Черный промолчал. Видно, считал, что все это не всерьез.
А Женька встал и пошел к сцене, где в это время ребята из ансамбля настраивали свою аппаратуру, вспрыгнул к ним и сразу стал заметен в своих ярко-красных штанах из полиэстера и черном свитере грубой шерсти. Он ухватился за первый попавшийся микрофон и сообщил:
– Буду читать стихи.
Раздался свист и одобрительные возгласы. Пополам. Ребята из ансамбля бросили свои дела и оглянулись на Женьку.
– Андрей Евтушенский. «Последнее предупреждение», – объявил тот. И добавил после паузы. – Исполняет автор.
Потом он начал.
Я – поэт уходящего
Полудохлого мира.
Я – проклятье ходячее.
Я – ходячая мина
С часовым механизмом.
В сердце тиканье слышу!
Что, брат мир, к коммунизму
Навострил свои лыжи?
И весь ресторан «Полюс» затих. Ресторан насторожился. Женьку слушали. «Будетляне» слушали Женьку.
Коммунизм – это дело,
Если дружно и разом.
Но Земли нашей тело
Разъедает проказа.
Прокаженных не лечат,
Даже трупы сжигают…
Нам похвастаться нечем –
Мир к закату шагает.
И в кровавом сиянье
Я стою средь кошмара,
И мне мало страданья,
И пожарищ мне мало!
Мой анапест зловещий
Сотрясает планету.
Тихо, люди и вещи!
Дайте слово поэту.
Ахнет мир, как пузырь
С перегревшейся кровью.
Трепещите, тузы!
Я могилу вам рою
В черноземе пространства,
Где звезды – песчинки.
Вы у власти проштрафились –
Так теперь не взыщите!
Меч я выну из ножен,
Будет бойня – не битва!
И уже не поможет
Никакая молитва!..
Но до смерти за миг
У последних пристанищ
Я прощу тебя, мир,
Если правильным станешь.
Включившийся в игру ударник ансамбля где-то на середине стихотворения начал выстукивать ритм, а под конец добавил и другие звуковые эффекты.
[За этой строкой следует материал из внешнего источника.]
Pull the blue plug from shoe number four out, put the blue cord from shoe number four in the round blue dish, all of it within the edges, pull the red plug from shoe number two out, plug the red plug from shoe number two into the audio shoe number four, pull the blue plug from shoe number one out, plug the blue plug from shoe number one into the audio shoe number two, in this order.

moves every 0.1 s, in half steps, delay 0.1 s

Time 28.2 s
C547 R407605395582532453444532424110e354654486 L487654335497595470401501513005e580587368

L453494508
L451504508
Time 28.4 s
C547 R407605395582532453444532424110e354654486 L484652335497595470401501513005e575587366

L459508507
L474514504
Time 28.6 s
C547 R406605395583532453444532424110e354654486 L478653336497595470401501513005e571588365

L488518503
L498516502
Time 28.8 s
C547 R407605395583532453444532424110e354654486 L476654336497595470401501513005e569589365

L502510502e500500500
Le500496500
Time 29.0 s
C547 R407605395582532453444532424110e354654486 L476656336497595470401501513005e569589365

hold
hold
И получилось здорово. Великолепно получилось.
Непризнанного поэта двадцатого столетия с восторгом принял век двадцать первый. И Женьку распирало от гордости, он спрыгнул со сцены, как, бывало, спрыгивал с ринга после боев, красиво законченных нокаутом. А теперь он нокаутировал весь мир, весь этот проклятый, чужой, непонятный, ужасный мир. Вот он валяется у него под ногами. Ох, какая это была радость! Или, может быть, счастье?
Наверное, счастье.
Это уже потом, на трезвую голову, Женька подумает, как это страшно, когда сочиненное тобой в кошмаре двадцатого века «Последнее предупреждение» спустя столько лет все еще звучит как только что написанное. А в тот момент, в тот прекрасный момент было только одно чувство – чувство упоения победой.
Друзья сразу налили водки. Сухо поздравили. Подходили какие-то люди. Говорили на всяких языках. На русском чаще.
– Преклоняюсь перед вашим талантом.
– Ура Андрею Евтушенскому!
– Что же это ты пишешь, сволочь?!
– Вы специально взяли такой псевдоним?
– Да это же издевка над памятью погибшего!
– Вы из Норда?
– Ах, он из Москвы! Вы слышали, это поэт из Москвы.
– Из Москвы – и такая силища. Каково!
– Не сходите с ума. Это же дешевка.
– Просто попал в струю.
– Это тоже надо уметь.
– Вы слышите, Евтушенский, вы попали в струю!
Потом все постепенно успокоились. Грянула музыка. Начались танцы.
Цанев облапил какую-то полуодетую девочку и был счастлив. Станский танцевал с красоткой в строгом черном костюме и с зеленым бантом на шее. Рюша сидел и пил водку. Женька ему помогал. Официант принес три порции обжаренных в масле сосков и к ним фирменное блюдо ресторана «Полюс» – салат из брусники с апельсинами.
Сигареты «Чайка» официант тоже принес. Сигареты были те самые, шестидесятых годов. Женька уже ничего не соображал. Он вынул сигарету из пачки и закурил. «Ничего особенного, – говорил он себе, – ресторан в стиле «ретро», и сигареты в нем старые. Ничего особенного». Кажется, Женька попробовал даже сосков из тарелки Черного, к которой тот даже не притронулся. А Станский, вернувшийся с танцулек, соски жевал вдумчиво и нахваливал их божественный вкус, особенно в сочетании с брусникой и апельсинами. Цанев есть не стал, зато развел за столом настоящую медицинскую экспертизу – исследовал соски на предмет установления природы среза. Потом выпили еще, и Цанев принялся традиционно ругать себя как врача, а заодно всех советских врачей и всю советскую медицину. Станский напомнил ему, что, скорее всего, никакой советской медицины уже давно нету, а остался только один советский врач – Любомир Цанев, и с ним еще три советских каннибала в качестве гостей вольного города Норда. На мгновение Цанев запнулся, призадумался, но тут же завелся снова, так, видимо, и не поняв горькой иронии Станского.
– В нашей медицине все кругом сволочи, – поведал он.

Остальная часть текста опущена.